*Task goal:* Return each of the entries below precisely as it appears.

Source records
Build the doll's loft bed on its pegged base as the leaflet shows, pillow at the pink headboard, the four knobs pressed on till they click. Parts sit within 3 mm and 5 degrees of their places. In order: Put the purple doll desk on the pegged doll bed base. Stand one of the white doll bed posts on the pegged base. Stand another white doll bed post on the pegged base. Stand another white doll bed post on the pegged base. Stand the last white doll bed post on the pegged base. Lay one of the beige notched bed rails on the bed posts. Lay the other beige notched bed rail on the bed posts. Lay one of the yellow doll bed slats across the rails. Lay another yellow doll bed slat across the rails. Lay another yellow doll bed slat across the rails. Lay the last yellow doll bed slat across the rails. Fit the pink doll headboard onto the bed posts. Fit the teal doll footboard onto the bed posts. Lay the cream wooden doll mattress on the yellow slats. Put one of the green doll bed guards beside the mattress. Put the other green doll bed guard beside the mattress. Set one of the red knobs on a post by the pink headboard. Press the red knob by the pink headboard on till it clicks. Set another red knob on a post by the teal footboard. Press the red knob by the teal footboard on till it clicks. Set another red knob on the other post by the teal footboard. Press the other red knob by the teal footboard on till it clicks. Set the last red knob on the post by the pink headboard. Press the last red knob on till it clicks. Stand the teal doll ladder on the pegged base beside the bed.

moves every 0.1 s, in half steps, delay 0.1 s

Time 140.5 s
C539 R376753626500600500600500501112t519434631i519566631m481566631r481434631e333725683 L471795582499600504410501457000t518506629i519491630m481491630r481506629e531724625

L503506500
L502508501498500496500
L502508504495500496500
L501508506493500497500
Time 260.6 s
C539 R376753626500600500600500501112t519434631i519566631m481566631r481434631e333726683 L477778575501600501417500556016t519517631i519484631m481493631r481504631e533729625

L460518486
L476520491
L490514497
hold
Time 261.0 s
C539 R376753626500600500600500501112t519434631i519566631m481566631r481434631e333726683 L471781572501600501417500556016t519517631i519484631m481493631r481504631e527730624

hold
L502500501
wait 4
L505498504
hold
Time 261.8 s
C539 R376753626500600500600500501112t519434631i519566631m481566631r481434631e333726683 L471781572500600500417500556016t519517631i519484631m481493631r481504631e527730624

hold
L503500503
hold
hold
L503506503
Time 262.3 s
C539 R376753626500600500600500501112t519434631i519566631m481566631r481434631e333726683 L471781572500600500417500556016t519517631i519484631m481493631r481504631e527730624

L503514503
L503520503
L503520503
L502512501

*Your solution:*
Build the doll's loft bed on its pegged base as the leaflet shows, pillow at the pink headboard, the four knobs pressed on till they click. Parts sit within 3 mm and 5 degrees of their places. In order: Put the purple doll desk on the pegged doll bed base. Stand one of the white doll bed posts on the pegged base. Stand another white doll bed post on the pegged base. Stand another white doll bed post on the pegged base. Stand the last white doll bed post on the pegged base. Lay one of the beige notched bed rails on the bed posts. Lay the other beige notched bed rail on the bed posts. Lay one of the yellow doll bed slats across the rails. Lay another yellow doll bed slat across the rails. Lay another yellow doll bed slat across the rails. Lay the last yellow doll bed slat across the rails. Fit the pink doll headboard onto the bed posts. Fit the teal doll footboard onto the bed posts. Lay the cream wooden doll mattress on the yellow slats. Put one of the green doll bed guards beside the mattress. Put the other green doll bed guard beside the mattress. Set one of the red knobs on a post by the pink headboard. Press the red knob by the pink headboard on till it clicks. Set another red knob on a post by the teal footboard. Press the red knob by the teal footboard on till it clicks. Set another red knob on the other post by the teal footboard. Press the other red knob by the teal footboard on till it clicks. Set the last red knob on the post by the pink headboard. Press the last red knob on till it clicks. Stand the teal doll ladder on the pegged base beside the bed.

moves every 0.1 s, in half steps, delay 0.1 s

Time 140.5 s
C539 R376753626500600500600500501112t519434631i519566631m481566631r481434631e333725683 L471795582499600504410501457000t518506629i519491630m481491630r481506629e531724625

L503506500
L502508501498500496500
L502508504495500496500
L501508506493500497500
Time 260.6 s
C539 R376753626500600500600500501112t519434631i519566631m481566631r481434631e333726683 L477778575501600501417500556016t519517631i519484631m481493631r481504631e533729625

L460518486
L476520491
L490514497
hold
Time 261.0 s
C539 R376753626500600500600500501112t519434631i519566631m481566631r481434631e333726683 L471781572501600501417500556016t519517631i519484631m481493631r481504631e527730624

hold
L502500501
wait 4
L505498504
hold
Time 261.8 s
C539 R376753626500600500600500501112t519434631i519566631m481566631r481434631e333726683 L471781572500600500417500556016t519517631i519484631m481493631r481504631e527730624

hold
L503500503
hold
hold
L503506503
Time 262.3 s
C539 R376753626500600500600500501112t519434631i519566631m481566631r481434631e333726683 L471781572500600500417500556016t519517631i519484631m481493631r481504631e527730624

L503514503
L503520503
L503520503
L502512501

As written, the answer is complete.